You can import bus data to top-level input ports by manually specifying the data in the Input configuration parameter or by using the Root Inport Mapper tool. For information about importing bus data using the Root Inport Mapper tool, see Import Bus Data.

Imported Bus Data Requirements

You can import bus (virtual, nonvirtual, or array of buses) data to a top-level input port defined by a bus object (see Simulink.Bus). In the top-level Inport block, set Data type to Bus and specify the name of a bus object. To specify data values for bus signals, use a structure of:

  • MATLAB® timeseries objects

  • MATLAB timetable objects

  • A combination of timeseries and timetable objects

Bus elements for which you do not include a field in the structure use ground values. You can use an empty matrix to specify to use ground values.

Note

When you specify timetable data to load, the timetable must contain data for only one signal.

The structure of timeseries or timetable (or both) objects must match the bus elements in terms of:

  • Hierarchy

  • Name of the structure field, which must match the bus element name. (The name property of the timeseries object does not need to match the bus element name.)

  • Data type

  • Dimensions

  • Complexity

The order of the structure fields does not have to match the order of the bus elements.
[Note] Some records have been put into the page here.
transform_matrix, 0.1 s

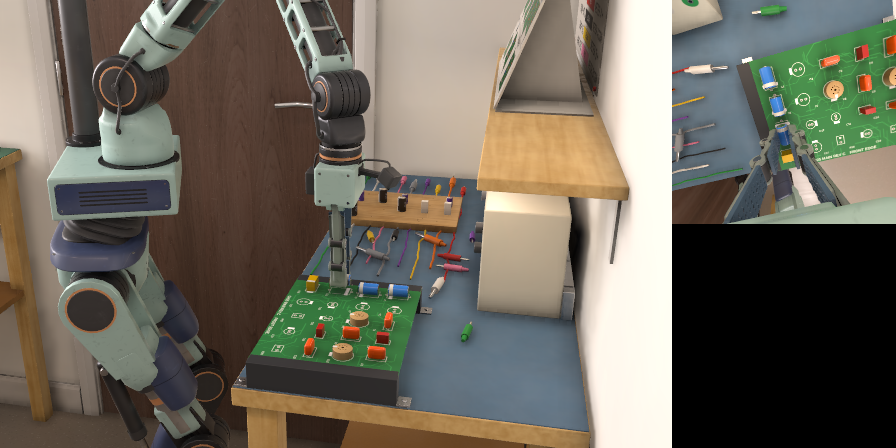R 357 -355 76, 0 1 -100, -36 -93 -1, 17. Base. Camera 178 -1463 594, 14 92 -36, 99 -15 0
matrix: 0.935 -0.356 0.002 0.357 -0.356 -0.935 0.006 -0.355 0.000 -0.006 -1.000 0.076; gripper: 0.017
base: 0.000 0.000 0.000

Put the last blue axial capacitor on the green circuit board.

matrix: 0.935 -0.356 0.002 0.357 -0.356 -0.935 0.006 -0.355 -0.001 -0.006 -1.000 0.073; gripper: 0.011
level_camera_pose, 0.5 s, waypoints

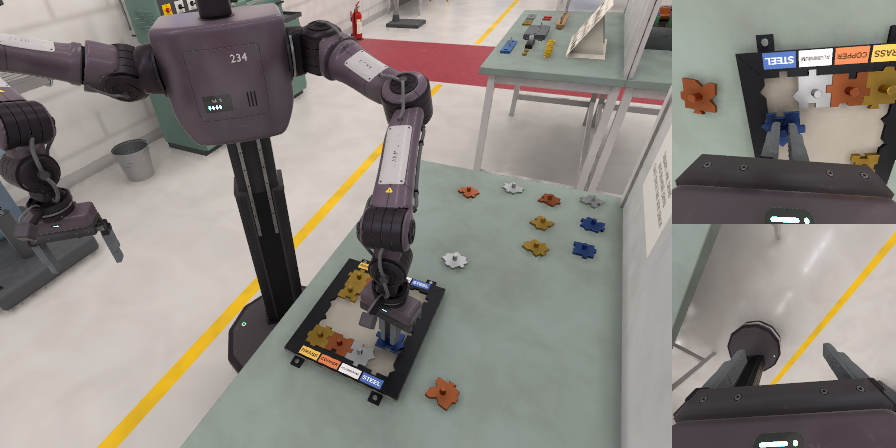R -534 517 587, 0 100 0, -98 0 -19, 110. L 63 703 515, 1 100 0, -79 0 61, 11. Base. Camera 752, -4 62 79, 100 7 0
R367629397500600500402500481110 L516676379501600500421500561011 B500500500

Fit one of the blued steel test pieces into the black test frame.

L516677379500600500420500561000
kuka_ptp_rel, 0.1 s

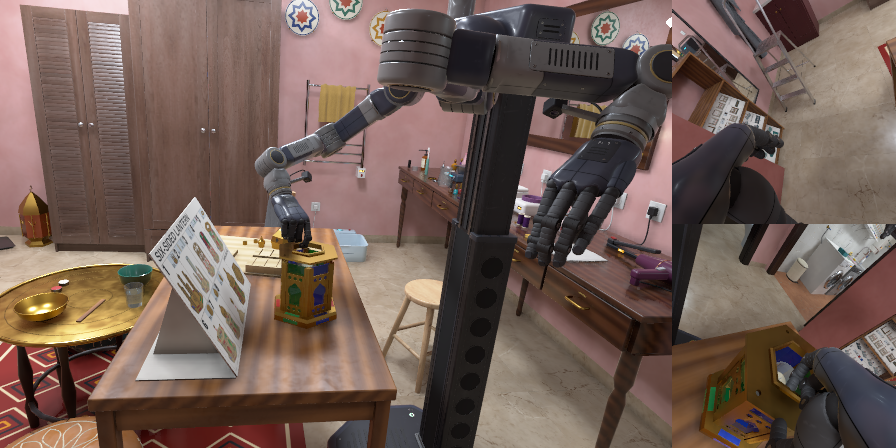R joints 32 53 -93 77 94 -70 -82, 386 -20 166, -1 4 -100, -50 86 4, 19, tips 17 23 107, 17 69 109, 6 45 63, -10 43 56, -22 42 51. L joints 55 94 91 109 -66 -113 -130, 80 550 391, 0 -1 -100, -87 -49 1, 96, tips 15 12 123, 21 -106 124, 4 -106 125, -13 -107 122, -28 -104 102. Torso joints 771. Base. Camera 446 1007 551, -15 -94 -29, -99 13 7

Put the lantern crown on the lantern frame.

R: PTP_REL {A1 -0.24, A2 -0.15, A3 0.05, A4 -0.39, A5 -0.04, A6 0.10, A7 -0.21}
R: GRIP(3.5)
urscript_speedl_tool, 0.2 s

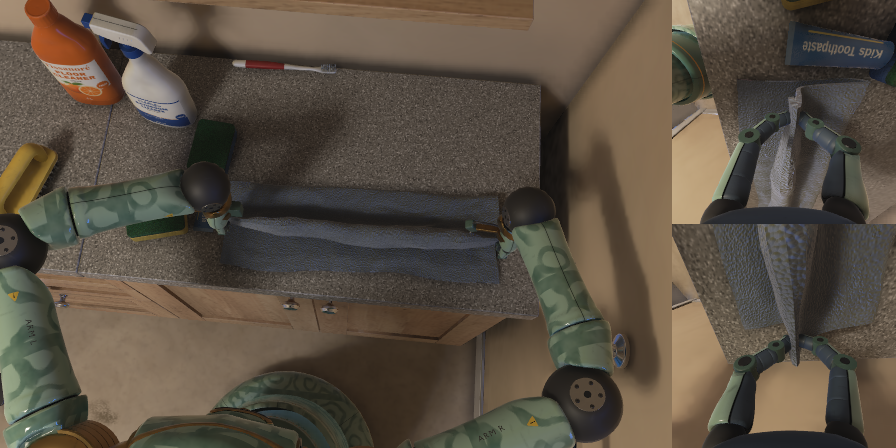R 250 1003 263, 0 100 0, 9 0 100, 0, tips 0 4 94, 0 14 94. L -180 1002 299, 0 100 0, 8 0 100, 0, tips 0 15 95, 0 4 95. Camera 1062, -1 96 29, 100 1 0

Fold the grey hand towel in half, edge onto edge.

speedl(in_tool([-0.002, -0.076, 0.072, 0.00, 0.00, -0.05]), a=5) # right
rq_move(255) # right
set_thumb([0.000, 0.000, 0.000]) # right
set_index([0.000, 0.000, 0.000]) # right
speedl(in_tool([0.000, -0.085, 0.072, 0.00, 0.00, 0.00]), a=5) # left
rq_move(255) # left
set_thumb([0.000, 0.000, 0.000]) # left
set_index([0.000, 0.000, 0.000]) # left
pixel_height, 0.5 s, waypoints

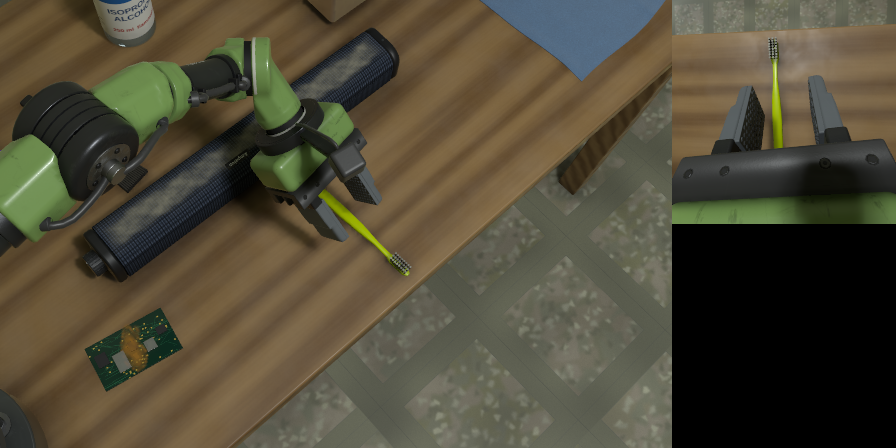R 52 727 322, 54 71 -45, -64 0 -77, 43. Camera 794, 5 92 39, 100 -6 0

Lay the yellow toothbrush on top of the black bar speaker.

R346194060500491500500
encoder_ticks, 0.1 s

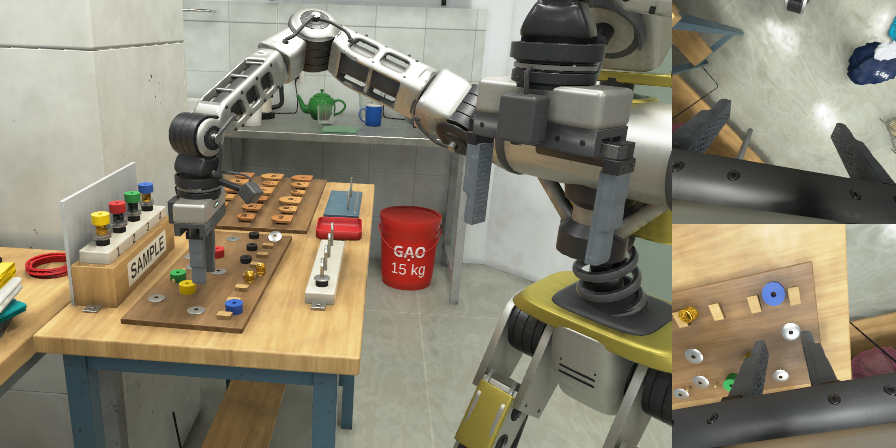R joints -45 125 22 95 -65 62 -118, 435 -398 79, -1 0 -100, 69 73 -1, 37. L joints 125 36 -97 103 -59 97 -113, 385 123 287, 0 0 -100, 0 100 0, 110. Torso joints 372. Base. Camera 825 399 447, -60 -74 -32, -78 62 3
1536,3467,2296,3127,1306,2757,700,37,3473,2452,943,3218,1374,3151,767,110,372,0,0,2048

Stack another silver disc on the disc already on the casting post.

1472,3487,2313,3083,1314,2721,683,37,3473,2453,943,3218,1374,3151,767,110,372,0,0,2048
You can include the structure as an element of a Dataset object. You can use a structure in a comma-separated list. You can specify an empty matrix in a comma-separated list. The empty matrix uses the ground values for the bus signal.

For example, to load data for input ports in1 and in3, and to use ground values for port in2, enter the following in the Input parameter:

in1, [], in3

Initialize Bus Signals

You can initialize bus signals, including using partial specification of initialization data. For details, see Specify Initial Conditions for Bus Elements.

For details about importing array of bus data to a root Inport block, see Import Array of Buses Data.

Limitations for Importing Bus Data to Top-Level Inputs

The signal data that you can use the Root Inport Mapper tool to import and map to a top-level Inport block can include bus data. You cannot use that tool to map bus signals to a top-level Enable or Trigger block.

You cannot use input ports to import buses in external modes. To import bus data in rapid accelerator mode, use Dataset format.

Open Example Materials

This example uses these files:

  • InportLoadingBus: Model that contains a top-level Inport block configured to load input data for a bus

  • LoadPartialAOB: Model that loads partial input data for an array of buses

  • partialAOBData.m: Function that creates Simulink.Bus objects and data for the model LoadPartialAOB to load

  • BasicColors.m: Enumeration class definition to define data type used by Simulink.Bus objects in this example

For access to these files, click Open Live Script. Then, run the code that opens the file you need.

Open the model InportLoadingBus.

open_system("InportLoadingBus")

Open the model LoadPartialAOB.

open_system("LoadPartialAOB")

Open the MATLAB® file partialAOBData.m.

edit("partialAOBData.m")

Open the enumeration class definition file BasicColors.m.

edit("BasicColors.m")

Import Bus Data to a Top-Level Inport

This model has two Inport blocks connected to Scope blocks. The data type of the In1 block is inherited (nonbus data) and the data type of the In2 block is defined by the bus object BusObject. The model has a callback that loads BusObject and its sub-bus BusObject1.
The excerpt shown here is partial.